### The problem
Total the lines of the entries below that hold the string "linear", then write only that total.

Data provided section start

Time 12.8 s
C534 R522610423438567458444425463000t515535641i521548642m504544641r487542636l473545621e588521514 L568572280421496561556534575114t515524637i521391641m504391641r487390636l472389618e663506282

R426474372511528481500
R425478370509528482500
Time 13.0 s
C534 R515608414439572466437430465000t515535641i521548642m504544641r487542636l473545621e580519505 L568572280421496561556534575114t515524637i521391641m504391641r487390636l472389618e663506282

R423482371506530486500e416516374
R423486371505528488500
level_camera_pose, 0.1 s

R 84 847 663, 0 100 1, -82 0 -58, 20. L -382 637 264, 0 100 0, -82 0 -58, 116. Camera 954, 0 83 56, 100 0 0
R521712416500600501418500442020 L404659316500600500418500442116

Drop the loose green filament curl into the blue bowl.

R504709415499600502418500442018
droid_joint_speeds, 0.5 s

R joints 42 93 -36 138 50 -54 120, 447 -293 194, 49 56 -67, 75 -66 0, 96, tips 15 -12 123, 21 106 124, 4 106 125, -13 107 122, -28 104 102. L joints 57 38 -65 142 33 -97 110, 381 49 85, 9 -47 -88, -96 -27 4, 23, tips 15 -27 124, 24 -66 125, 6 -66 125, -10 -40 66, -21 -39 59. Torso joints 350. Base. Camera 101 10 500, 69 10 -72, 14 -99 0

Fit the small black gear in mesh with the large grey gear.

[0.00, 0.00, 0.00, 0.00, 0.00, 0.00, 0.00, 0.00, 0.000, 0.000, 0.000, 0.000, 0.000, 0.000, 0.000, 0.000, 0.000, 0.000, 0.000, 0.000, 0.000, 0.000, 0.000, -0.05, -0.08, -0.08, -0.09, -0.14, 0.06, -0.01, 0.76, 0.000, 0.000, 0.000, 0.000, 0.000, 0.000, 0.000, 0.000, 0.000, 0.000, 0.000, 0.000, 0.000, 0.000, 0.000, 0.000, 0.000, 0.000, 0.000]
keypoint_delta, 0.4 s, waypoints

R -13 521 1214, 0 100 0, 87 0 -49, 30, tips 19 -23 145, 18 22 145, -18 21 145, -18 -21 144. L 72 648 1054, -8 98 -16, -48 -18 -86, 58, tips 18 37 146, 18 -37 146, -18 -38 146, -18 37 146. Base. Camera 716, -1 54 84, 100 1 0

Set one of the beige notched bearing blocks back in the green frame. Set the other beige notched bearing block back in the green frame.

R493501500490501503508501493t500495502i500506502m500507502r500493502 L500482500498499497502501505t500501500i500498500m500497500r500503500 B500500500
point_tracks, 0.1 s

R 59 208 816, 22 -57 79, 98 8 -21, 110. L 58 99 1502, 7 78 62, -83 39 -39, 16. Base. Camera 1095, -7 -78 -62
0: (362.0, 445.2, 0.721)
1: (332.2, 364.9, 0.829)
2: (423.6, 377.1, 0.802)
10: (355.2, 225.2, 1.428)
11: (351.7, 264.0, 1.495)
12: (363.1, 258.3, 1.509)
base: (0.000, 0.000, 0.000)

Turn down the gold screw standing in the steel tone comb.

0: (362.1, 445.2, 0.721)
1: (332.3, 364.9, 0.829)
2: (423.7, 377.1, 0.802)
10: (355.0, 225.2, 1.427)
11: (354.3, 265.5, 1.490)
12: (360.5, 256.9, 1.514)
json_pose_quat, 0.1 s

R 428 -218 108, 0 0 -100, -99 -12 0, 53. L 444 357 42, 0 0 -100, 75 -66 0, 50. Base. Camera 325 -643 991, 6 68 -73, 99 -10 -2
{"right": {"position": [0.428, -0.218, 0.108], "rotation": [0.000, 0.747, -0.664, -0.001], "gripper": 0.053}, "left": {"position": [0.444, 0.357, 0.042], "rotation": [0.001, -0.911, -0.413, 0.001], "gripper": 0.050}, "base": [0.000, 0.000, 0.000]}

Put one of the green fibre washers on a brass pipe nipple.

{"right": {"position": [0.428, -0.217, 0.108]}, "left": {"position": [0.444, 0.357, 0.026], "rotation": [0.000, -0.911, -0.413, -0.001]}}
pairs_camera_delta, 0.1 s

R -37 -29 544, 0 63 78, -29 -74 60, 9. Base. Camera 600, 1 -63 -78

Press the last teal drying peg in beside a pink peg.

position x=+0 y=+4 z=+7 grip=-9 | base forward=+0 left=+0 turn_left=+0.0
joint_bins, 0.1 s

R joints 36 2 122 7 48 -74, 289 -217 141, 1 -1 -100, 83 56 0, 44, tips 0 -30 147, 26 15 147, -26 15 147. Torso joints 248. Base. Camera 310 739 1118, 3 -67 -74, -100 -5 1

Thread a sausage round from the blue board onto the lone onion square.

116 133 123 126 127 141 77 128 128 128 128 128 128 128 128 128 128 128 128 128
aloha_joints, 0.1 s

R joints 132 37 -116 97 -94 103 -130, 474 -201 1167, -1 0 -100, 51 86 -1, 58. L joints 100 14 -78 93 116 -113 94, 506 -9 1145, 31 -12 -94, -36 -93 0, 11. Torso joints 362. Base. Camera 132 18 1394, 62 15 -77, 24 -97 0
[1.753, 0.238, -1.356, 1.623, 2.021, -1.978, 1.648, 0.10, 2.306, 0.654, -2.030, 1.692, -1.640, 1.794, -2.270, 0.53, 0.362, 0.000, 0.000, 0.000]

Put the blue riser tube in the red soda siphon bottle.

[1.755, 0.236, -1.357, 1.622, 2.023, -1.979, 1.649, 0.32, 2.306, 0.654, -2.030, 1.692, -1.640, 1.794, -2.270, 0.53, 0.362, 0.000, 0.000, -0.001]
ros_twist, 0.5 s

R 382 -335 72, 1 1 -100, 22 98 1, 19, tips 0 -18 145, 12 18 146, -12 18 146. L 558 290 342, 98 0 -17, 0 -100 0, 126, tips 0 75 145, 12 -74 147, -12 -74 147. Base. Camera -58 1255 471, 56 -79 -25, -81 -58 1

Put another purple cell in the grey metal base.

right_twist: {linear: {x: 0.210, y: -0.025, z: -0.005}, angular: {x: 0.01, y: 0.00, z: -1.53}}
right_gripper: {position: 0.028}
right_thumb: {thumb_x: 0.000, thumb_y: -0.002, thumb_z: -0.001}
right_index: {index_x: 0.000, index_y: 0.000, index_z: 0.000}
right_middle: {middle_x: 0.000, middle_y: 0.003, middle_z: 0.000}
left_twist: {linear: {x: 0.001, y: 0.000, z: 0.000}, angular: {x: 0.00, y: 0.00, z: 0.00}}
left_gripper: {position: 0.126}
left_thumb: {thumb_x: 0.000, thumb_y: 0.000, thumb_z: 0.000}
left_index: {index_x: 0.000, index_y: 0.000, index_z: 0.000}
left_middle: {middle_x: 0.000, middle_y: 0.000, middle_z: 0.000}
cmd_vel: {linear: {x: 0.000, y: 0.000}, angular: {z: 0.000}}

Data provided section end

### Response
3